It’s striking listening to the commentary about why this is a smart pick for John McCain that the arguments are all about how this will help him politically — attract women voters, get attention, disrupt Barack Obama’s “change” message, etc. What I haven’t seen is any conservatives making arguments about why Sarah Palin will help President McCain govern. He’ll call on her insights about . . . what?
UPDATE: For example, Ross Douthat:
I’m pretty excited, I have to say. This could, of course, turn out to be an enormous debacle if she isn’t ready for prime time.
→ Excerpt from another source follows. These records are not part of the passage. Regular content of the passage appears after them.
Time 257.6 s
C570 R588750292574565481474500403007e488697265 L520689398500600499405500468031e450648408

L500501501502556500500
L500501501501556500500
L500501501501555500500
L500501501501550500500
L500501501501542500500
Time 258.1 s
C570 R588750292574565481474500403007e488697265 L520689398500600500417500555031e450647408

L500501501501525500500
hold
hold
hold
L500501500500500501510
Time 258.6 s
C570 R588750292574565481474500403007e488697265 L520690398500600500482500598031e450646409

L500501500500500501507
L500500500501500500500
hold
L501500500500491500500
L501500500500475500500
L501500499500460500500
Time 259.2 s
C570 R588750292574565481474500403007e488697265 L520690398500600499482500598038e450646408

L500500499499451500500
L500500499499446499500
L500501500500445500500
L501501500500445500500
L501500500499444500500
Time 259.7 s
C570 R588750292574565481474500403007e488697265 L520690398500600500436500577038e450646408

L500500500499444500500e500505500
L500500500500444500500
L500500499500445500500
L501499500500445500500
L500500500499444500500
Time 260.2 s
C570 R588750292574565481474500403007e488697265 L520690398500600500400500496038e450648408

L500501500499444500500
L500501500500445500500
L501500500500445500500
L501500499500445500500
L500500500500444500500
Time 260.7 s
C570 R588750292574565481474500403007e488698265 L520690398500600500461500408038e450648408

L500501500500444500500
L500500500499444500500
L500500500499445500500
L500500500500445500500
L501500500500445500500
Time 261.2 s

But for now, Sarah Palin looks like a perfect face for the sort of Republican Party I want to support: She’s a pro-life working mom; she’s tough on corruption and government waste without being a doctrinaire Norquistian on taxes; she’s more supportive of gay rights than the current GOP orthodoxy (while stopping short of backing same-sex marriage); she has a more conservationist record than your typical GOP pol, but supports drilling in ANWR; she’s an evangelical but she isn’t a southern evangelical … and if McCain loses, she can run at the top of a Palin-Jindal ticket in 2012!
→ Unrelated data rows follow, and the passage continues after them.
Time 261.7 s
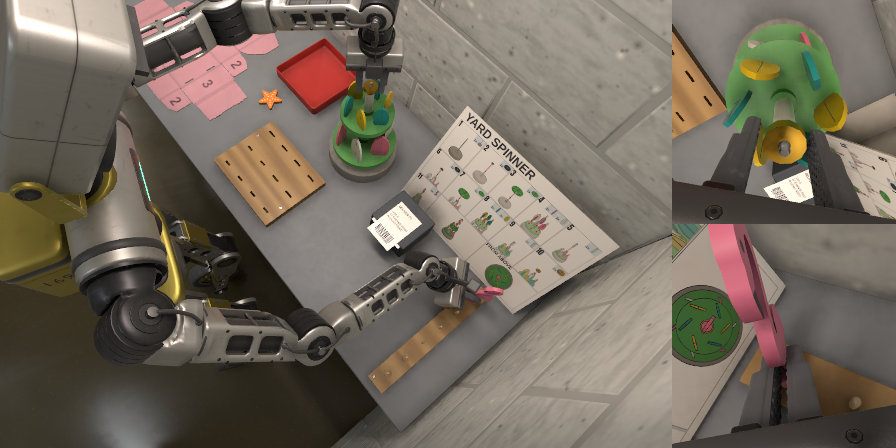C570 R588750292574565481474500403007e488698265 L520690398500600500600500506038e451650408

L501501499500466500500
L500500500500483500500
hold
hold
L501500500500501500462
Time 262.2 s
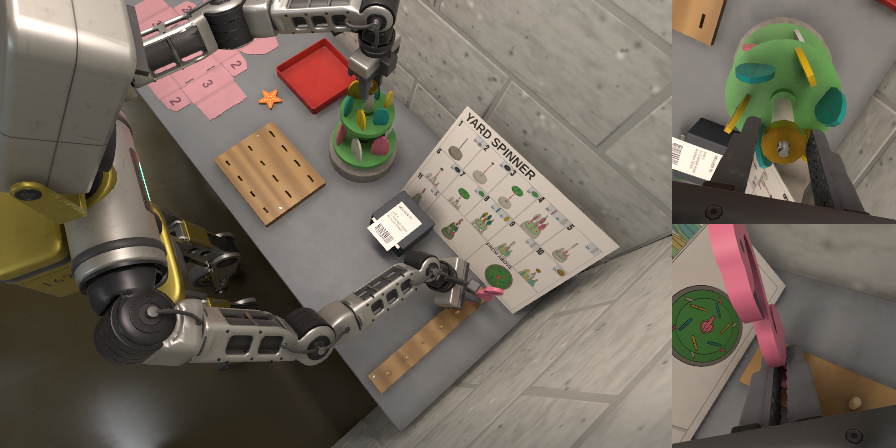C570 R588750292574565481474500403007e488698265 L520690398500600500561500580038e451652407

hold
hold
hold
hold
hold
He likes the politics, nothing to say about the substance.
Or here’s Yuval Levin:
The positives, though, are exceptionally great. She will connect tremendously well with middle class parents, at a gut level and not only a rhetorical level. Undecided women are likely to find her very appealing. Her personal story—an athlete as well as a beauty queen contestant in her youth, deeply religious but not overbearing about it, a hunter and former professional fisher(wo)man—is interesting and impressive. Her family story—from marrying her high school sweetheart the snowmobile racer to the son about to deploy to Iraq, to the wonderful way she has welcomed her Down Syndrome son—is lovely and inspiring. And on the issues, she’s the kind of conservative the country tends like best. Her unabashed but non-confrontational pro-life views will contrast in the most dramatic possible way with Obama and be nicely illustrated by her own life; she opposes gay marriage but is otherwise friendly to gay rights; she’s an ethics reformer and anti-pork fanatic (she killed the “bridge to nowhere”); great on energy, and something of a conservative reformer in general, though she hasn’t said much to my knowledge about health care and taxes—which I suppose makes her a good vehicle for McCain’s positions on those. And while you won’t hear it much from the Democrats or the press, there’s the historic female vice president element too.
Surely not a perfect pick, but a bold pick, and I think a very good one.
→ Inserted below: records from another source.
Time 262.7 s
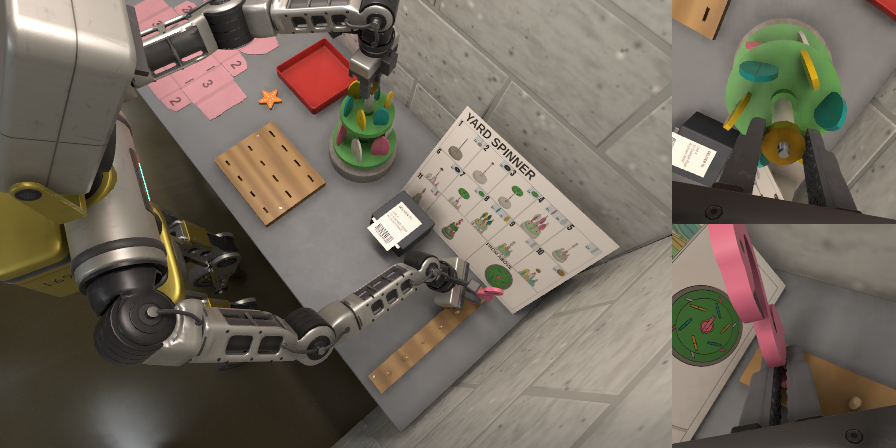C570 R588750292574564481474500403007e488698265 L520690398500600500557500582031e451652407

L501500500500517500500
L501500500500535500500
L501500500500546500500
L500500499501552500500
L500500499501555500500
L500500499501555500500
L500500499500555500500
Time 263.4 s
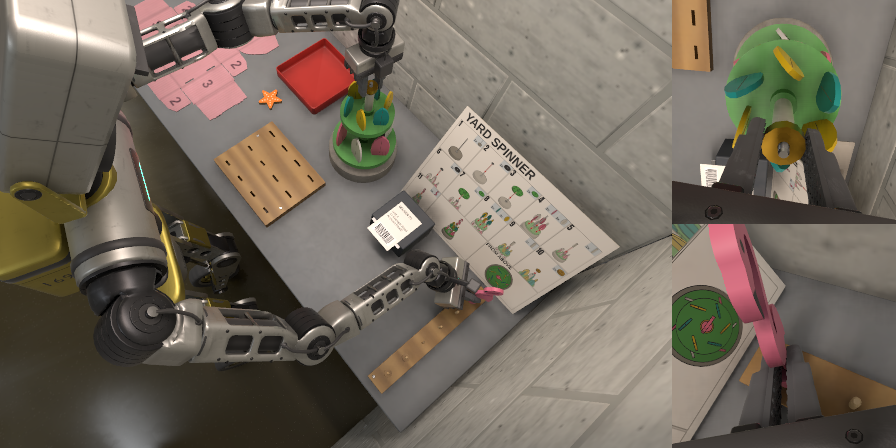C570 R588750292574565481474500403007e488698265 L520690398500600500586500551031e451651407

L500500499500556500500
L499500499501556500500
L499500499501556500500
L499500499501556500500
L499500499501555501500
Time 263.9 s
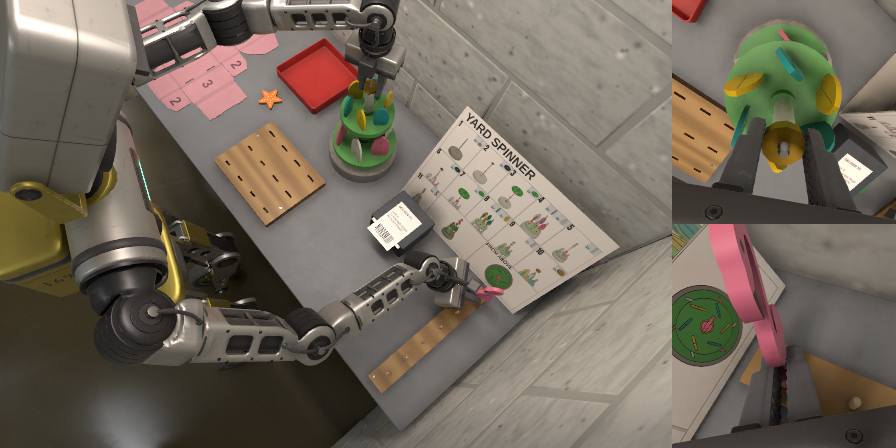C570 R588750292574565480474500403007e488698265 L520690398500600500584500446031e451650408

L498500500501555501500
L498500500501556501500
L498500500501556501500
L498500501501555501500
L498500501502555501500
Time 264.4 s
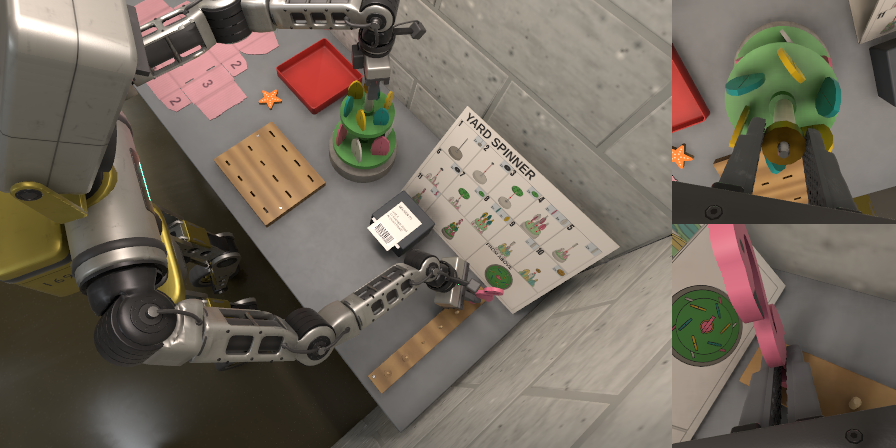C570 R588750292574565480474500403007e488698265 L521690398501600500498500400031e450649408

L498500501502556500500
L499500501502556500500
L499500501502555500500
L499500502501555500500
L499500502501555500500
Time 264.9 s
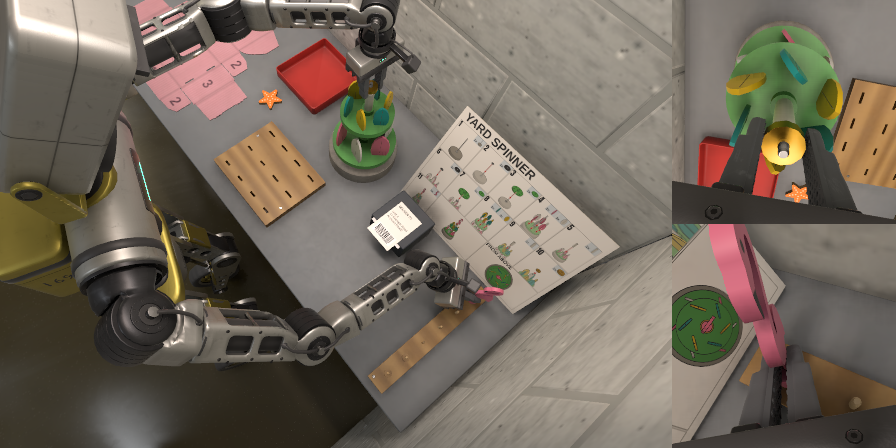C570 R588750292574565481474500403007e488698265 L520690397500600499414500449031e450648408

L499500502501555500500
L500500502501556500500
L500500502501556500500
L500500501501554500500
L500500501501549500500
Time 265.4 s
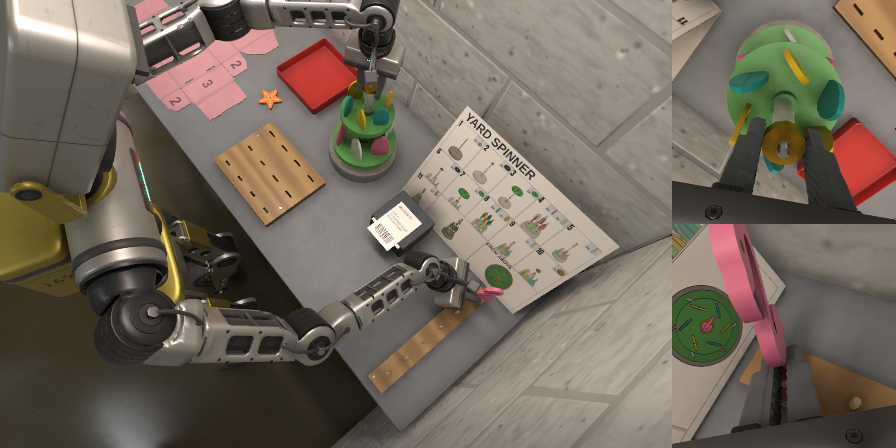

Likes the politics, thinks the only problems substantively are a lack of record on foreign policy . . . and taxes . . . and health care . . . but that lack of record is potentially a political upside!
UPDATE II: It seems that even Sarah Palin didn’t see Sarah Palin as a plausible choice:
The element of surprise is politically useful, today, in terms of controlling the news cycle. But there’s a reason nobody expected this and it’s not that we thought John McCain might be too stubborn to recognize how badly he needs Palin’s experience to make his presidency the best presidency it can be.